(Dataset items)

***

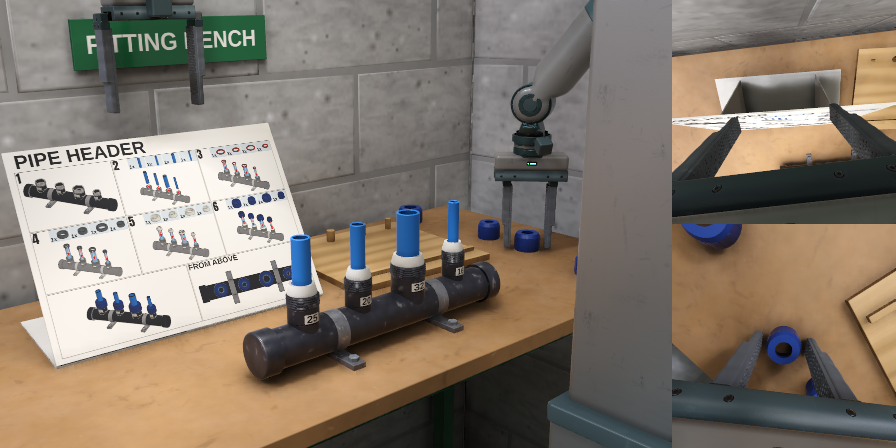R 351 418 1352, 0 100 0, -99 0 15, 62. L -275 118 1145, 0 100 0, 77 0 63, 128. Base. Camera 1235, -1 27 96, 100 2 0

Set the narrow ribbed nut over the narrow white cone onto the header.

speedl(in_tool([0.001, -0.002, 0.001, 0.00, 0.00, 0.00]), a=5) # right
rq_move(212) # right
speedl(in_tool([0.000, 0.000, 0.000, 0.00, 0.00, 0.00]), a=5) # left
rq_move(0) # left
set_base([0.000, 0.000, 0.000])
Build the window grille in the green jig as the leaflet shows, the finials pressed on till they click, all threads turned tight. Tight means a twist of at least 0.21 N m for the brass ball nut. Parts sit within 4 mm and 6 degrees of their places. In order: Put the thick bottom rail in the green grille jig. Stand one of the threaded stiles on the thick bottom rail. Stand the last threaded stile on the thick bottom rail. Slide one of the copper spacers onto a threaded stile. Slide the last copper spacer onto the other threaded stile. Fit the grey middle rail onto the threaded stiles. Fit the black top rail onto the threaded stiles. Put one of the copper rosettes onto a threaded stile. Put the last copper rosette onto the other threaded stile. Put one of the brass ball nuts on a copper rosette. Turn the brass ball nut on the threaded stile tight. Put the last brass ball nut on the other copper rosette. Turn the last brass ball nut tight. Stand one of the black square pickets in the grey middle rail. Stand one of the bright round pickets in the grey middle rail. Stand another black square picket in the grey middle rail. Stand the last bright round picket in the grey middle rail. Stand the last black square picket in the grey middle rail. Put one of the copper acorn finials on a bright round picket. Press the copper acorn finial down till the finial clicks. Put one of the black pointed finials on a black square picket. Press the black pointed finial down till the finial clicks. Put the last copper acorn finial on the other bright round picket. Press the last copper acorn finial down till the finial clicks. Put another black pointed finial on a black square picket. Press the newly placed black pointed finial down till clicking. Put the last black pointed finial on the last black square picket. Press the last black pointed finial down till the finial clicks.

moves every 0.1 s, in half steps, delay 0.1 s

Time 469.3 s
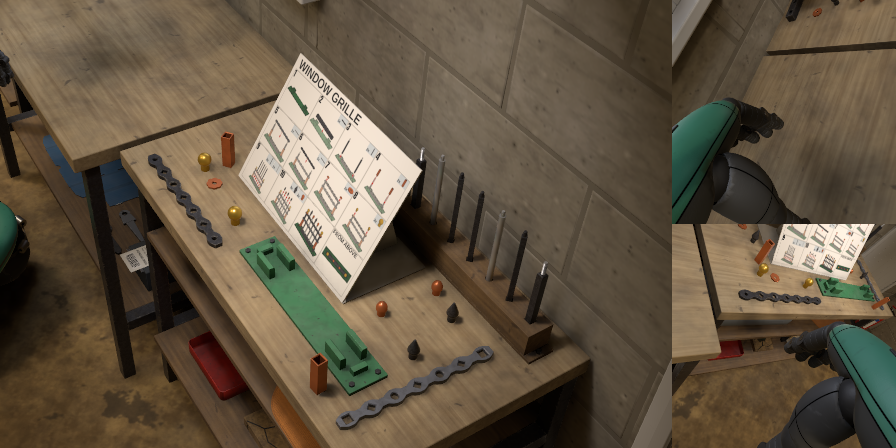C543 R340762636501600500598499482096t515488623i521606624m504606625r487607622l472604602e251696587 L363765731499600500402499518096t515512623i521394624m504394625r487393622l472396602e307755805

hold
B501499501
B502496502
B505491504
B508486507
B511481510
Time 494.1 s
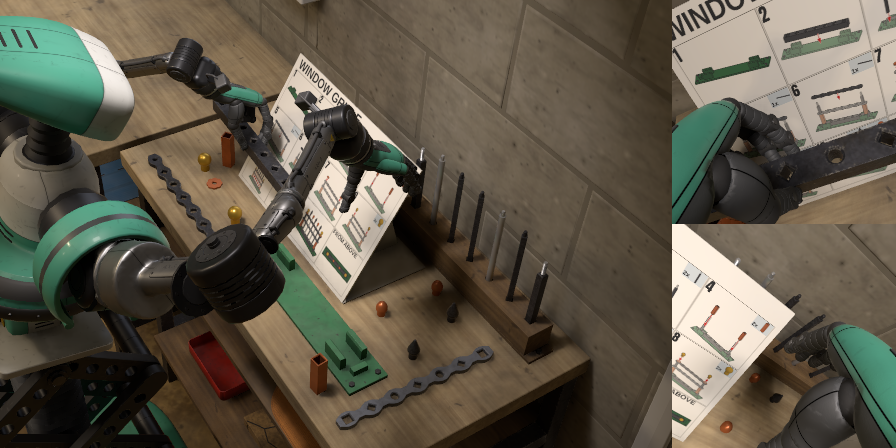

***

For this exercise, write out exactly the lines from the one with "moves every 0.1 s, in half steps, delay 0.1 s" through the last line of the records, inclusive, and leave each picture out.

moves every 0.1 s, in half steps, delay 0.1 s

Time 469.3 s
C543 R340762636501600500598499482096t515488623i521606624m504606625r487607622l472604602e251696587 L363765731499600500402499518096t515512623i521394624m504394625r487393622l472396602e307755805

hold
B501499501
B502496502
B505491504
B508486507
B511481510
Time 494.1 s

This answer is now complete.